Sous la tente du
pacha, le repas nous attend. Un repas arabe… Dix plats s’alignent sur le tapis,
dans des bassins de cuivre remplis d’une eau bouillante et recouverts des
capuchons de sparterie noire et rouge, où se cache le mystère d’une cuisine
originale et savante : viandes cuites et recuites, mijotées pendant des
journées et que l’odeur des fruits pénètre, gâteaux et pates feuilletées sur lesquels
se sont posés, durant des heures et des heures, les yeux blancs des négresses
tournant autour des petits feux de braise dans les cuisines invisibles…
Pour table, un grand
plateau de cuivre, pour chaises, des coussins ; pour se servir, les doigts…

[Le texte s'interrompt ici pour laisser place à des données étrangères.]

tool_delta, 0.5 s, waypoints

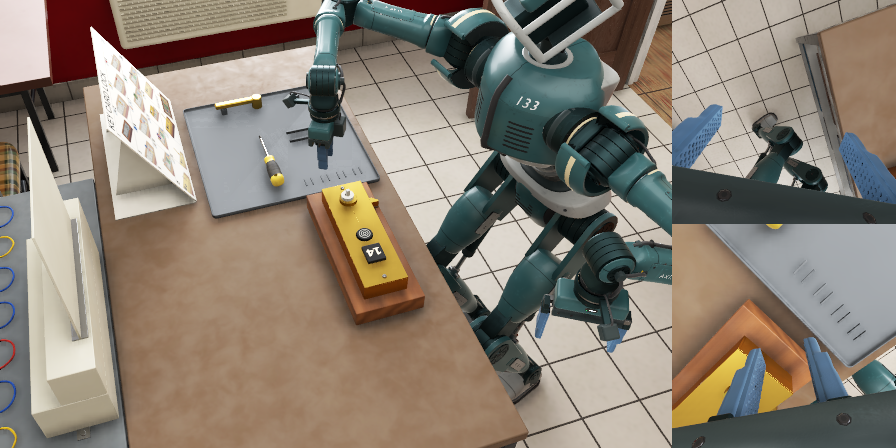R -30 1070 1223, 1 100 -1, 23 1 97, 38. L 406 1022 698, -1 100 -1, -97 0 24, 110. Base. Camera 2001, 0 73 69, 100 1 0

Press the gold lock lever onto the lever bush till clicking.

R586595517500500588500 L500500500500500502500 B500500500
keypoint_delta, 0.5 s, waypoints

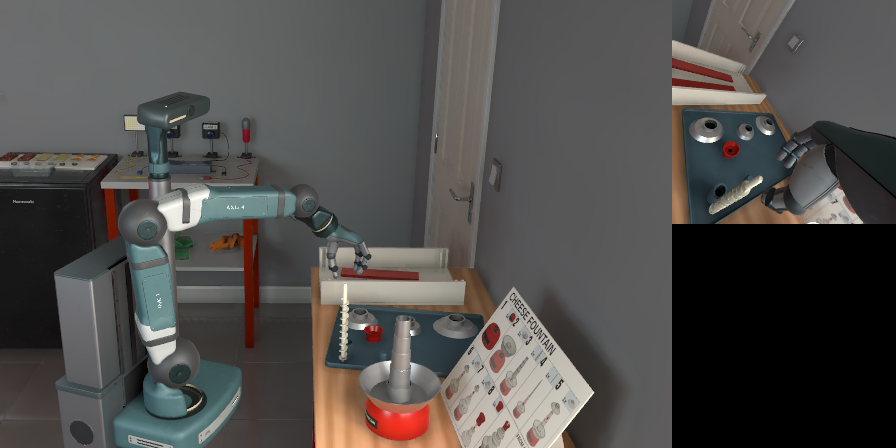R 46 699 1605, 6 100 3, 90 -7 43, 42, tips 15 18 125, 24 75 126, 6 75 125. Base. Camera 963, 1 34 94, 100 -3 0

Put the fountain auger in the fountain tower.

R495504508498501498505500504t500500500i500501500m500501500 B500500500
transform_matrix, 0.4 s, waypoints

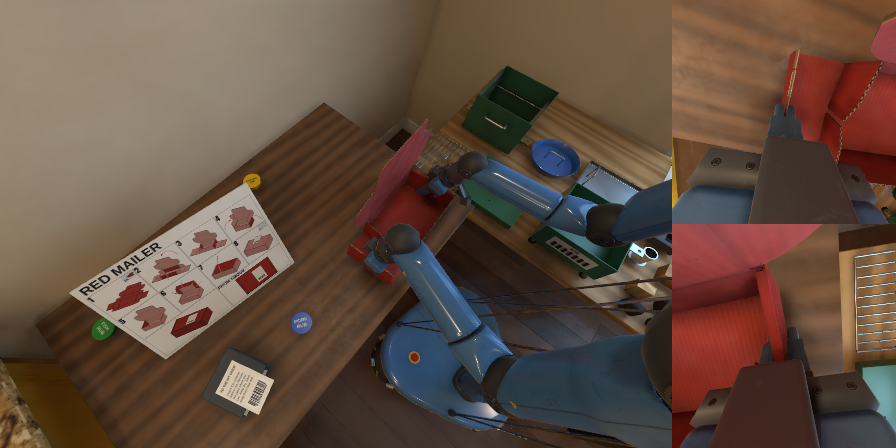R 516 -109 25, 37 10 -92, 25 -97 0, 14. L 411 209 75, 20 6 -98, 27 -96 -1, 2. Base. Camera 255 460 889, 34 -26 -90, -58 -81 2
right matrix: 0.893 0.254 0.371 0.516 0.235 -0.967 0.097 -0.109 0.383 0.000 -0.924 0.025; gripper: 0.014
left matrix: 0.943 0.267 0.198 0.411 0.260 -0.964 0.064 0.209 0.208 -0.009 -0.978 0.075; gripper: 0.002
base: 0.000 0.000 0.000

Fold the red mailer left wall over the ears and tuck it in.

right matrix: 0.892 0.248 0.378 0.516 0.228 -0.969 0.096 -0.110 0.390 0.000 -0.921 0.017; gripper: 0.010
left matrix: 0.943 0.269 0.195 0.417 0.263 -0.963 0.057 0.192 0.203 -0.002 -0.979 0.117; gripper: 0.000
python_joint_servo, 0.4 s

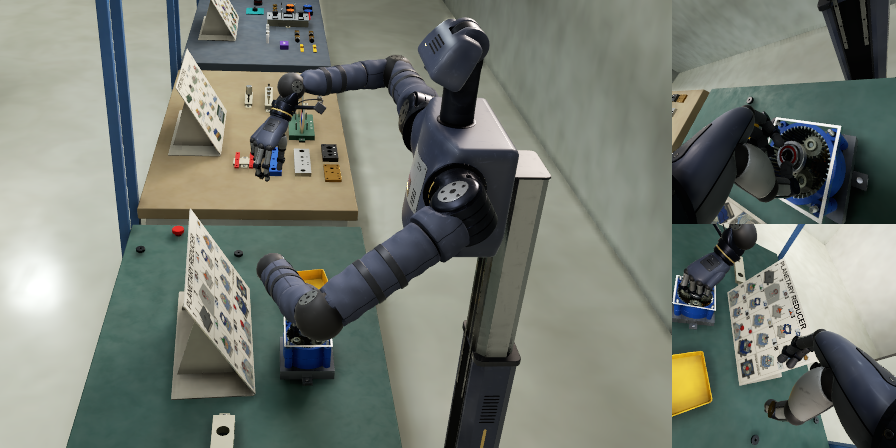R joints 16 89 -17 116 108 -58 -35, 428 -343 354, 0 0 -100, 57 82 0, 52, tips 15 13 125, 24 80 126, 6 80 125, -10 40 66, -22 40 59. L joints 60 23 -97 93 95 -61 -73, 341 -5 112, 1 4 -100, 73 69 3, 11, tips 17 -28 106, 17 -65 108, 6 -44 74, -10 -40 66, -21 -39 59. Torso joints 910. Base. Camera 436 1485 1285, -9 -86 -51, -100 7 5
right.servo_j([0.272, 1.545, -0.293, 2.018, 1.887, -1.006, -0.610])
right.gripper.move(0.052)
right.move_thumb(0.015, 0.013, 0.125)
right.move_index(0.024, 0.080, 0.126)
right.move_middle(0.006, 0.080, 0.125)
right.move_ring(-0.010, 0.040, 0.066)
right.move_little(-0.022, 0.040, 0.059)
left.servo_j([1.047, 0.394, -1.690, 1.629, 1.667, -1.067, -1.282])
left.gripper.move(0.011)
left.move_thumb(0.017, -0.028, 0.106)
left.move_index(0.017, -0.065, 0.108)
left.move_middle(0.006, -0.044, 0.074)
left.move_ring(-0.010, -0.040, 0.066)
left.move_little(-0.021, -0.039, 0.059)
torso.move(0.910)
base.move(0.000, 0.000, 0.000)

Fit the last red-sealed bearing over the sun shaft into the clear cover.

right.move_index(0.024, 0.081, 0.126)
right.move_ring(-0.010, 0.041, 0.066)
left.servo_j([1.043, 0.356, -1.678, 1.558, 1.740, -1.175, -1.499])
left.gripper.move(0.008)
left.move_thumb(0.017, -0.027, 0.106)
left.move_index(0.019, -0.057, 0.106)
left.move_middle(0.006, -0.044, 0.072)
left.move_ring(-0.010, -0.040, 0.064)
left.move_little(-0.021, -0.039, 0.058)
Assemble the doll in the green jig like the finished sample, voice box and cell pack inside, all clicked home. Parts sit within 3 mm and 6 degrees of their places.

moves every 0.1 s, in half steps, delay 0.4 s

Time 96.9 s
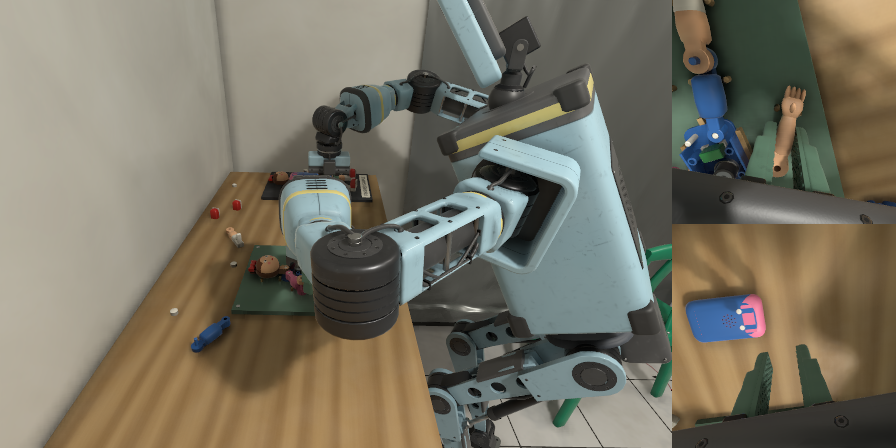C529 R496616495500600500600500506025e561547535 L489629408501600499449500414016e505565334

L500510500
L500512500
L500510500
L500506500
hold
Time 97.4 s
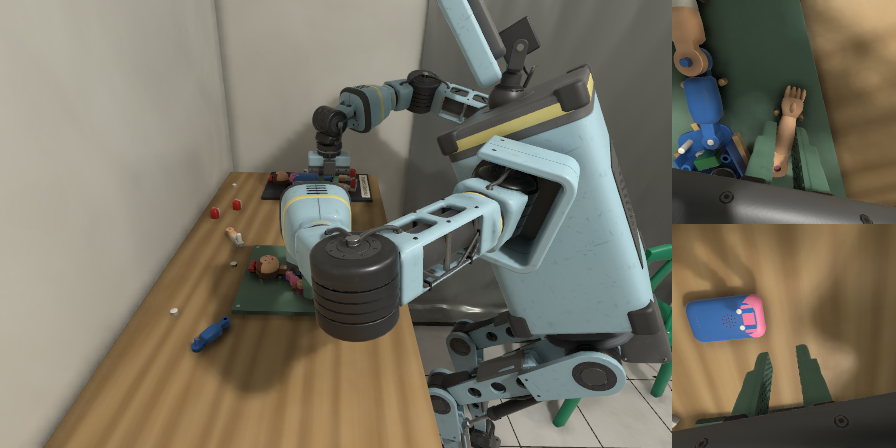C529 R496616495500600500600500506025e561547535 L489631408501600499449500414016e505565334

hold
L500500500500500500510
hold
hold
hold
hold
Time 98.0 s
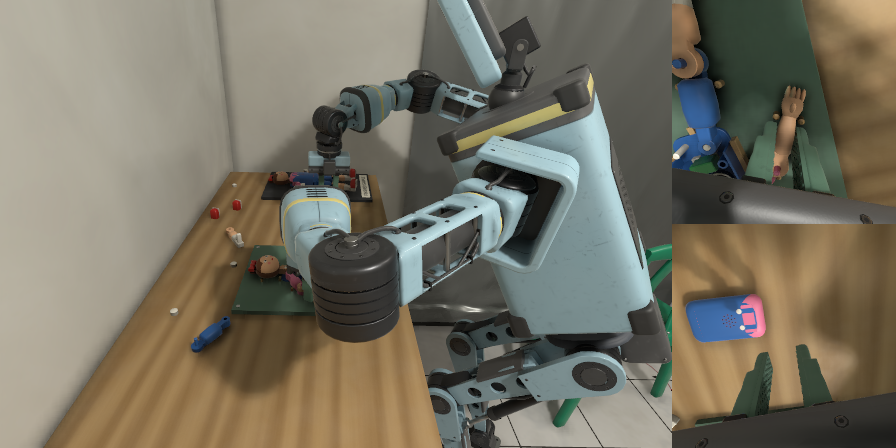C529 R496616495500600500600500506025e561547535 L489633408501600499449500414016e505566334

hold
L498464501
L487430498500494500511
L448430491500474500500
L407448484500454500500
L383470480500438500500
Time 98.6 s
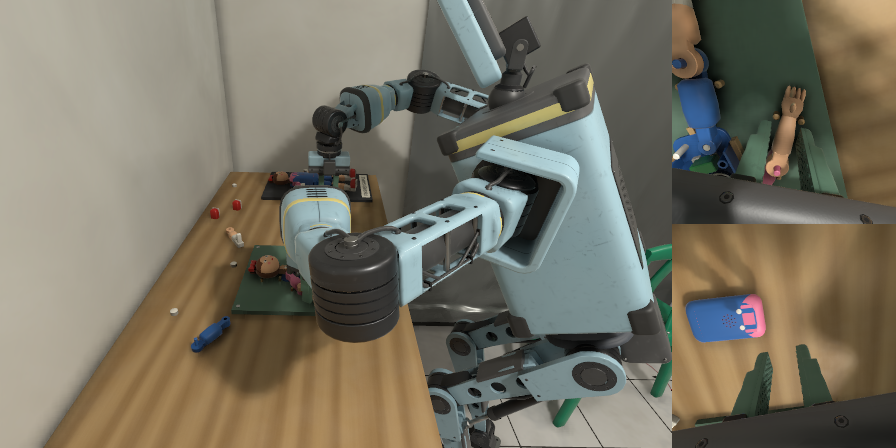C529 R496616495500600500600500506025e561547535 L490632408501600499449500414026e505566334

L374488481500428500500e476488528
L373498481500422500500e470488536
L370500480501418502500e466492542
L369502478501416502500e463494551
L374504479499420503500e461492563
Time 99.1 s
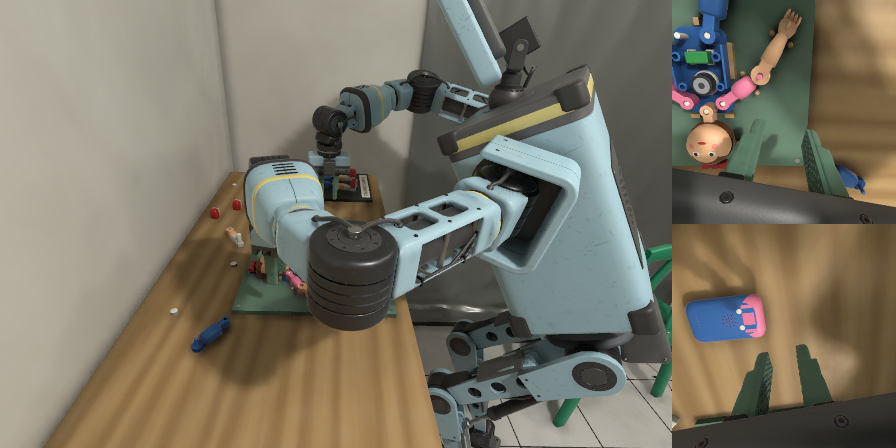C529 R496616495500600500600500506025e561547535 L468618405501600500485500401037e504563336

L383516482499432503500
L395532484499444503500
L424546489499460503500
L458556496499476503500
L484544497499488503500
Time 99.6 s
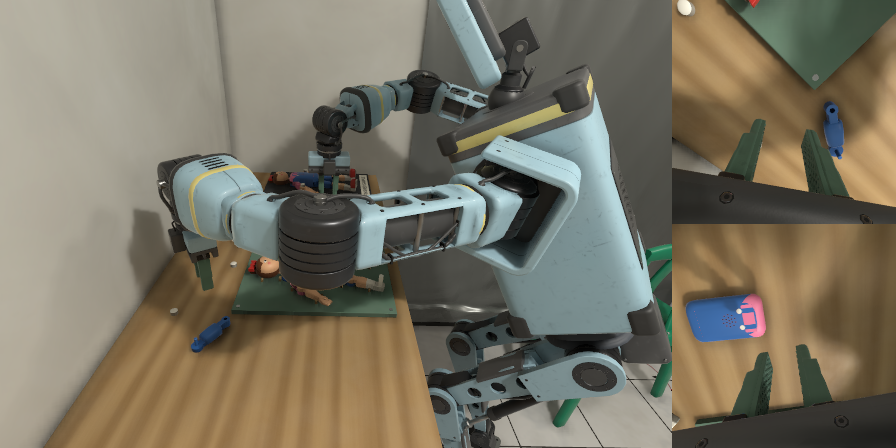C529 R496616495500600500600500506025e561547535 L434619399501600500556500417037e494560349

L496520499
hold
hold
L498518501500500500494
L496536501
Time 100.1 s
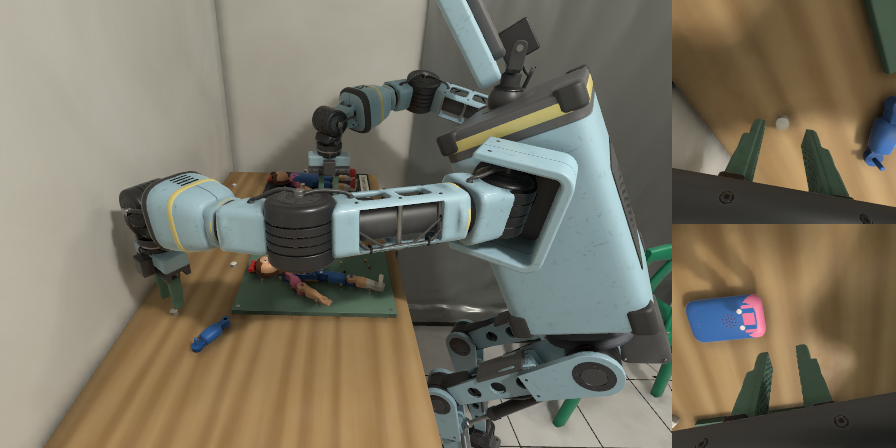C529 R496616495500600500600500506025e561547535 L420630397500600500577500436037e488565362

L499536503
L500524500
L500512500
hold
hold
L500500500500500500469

C’est une charmante douleur d’aller chercher sur la carcasse le blanc de poulet
qui se détache et de l’offrir plus agréable encore de recevoir des ces doigts
malhabiles un morceau de mouton sur lequel un œuf est posé comme une large
pièce d’or…
Pendant que les
plats se succèdent sur le plateau de cuivre, un violon, une guitare et un
tambourin à sonnettes jouent des airs d’Andalousie… Tout à l’heure, visible
encore par la porte de la tente, la lune a monté dans le ciel et ne laisse plus
voir que la nuit qu’elle illumine et les reflets de sa clarté sur les
mendiants, qui attendent dehors la fin de notre repas pour s’en partager les
restes…
Les repas sont
achevés sous les tentes. Il en est de silencieuses, où les gens étendus sur les
coussins se reposent, causent doucement, cependant qu’un serviteur prépare les
tasses de thé et les distribue à la ronde… Il y en a d’autres qui ressemblent à
une véritable mosquée, où tous les hôtes, réunis autour des chandeliers de
cuivre, récitent des litanies…
Mais la plupart de
ces maisons de toile sont des chambres de musique, des pavillons de poésie. Partout
la guitare appelle, le violon gémit, le tambourin se démène…
L’Andalousie
refleurit sur ces tapis étendus dans le sable.